Trainer Bubista (bürgerlich Pedro Leitão Brito) coacht die Mannschaft seit sechs Jahren und hat ihr eine klare Struktur und enormes Selbstvertrauen eingeimpft. „Seit dem Beginn des Turniers sage ich: Wir wollen auf dem höchstmöglichen Level mithalten. Das haben wir jetzt zweimal geschafft. Und jetzt wollen wir einen zweiten Traum erfüllen: Uns für die K.o.-Runde zu qualifizieren“, sagte er nach dem Spiel.

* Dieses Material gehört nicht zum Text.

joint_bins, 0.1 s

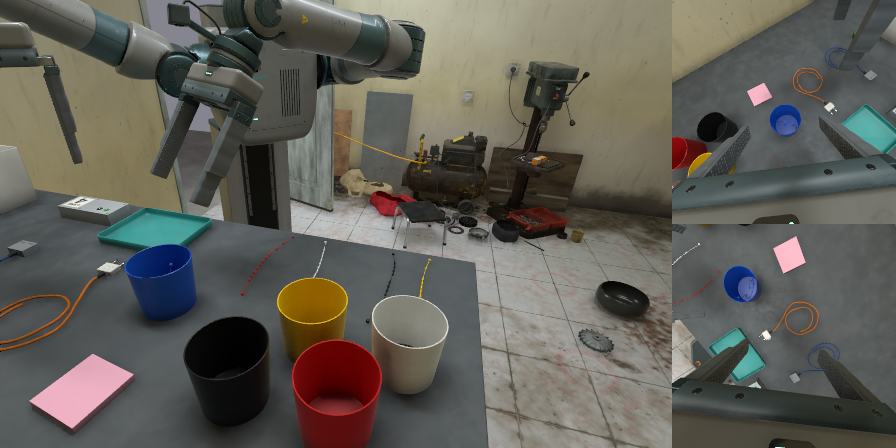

Der 56-Jährige suchte gezielt nach Spielern mit kapverdischen Wurzeln – und fand sie in Ligen wie Irland, Finnland oder der zweiten portugiesischen Liga. Roberto Lopes, in Dublin geboren und für die Shamrock Rovers spielend, sagte mit breitem irischen Akzent: „Das ist eine verrückte Story. Ich habe das niemals für möglich gehalten.“

Vozinhas Mutter auf der Tribüne

Torwart Vozinha, Held des Spanien-Spiels, stand diesmal nur einmal im Fokus: In der 70. Minute lenkte er einen Eckball an den Pfosten, Maxi Araujo staubte ab – doch der Treffer wurde wegen Abseits zurückgenommen. Vozinhas Mutter, deren Visum für die USA noch rechtzeitig eingetroffen war, fieberte auf der Tribüne mit.

Blick nach vorn

Kap Verde reist mit breiter Brust zum entscheidenden Gruppenspiel gegen Saudi-Arabien. „Wir haben Respekt vor jedem Gegner. Aber wir sind jetzt an einem Punkt, an dem ich sage: Ja, wir kämpfen definitiv um das Erreichen der nächsten Runde“, betonte Bubista. Ein Sieg würde den krassen Außenseiter – mit seinen 13 Inseln und weniger als 600.000 Einwohnern – ins Achtelfinale katapultieren.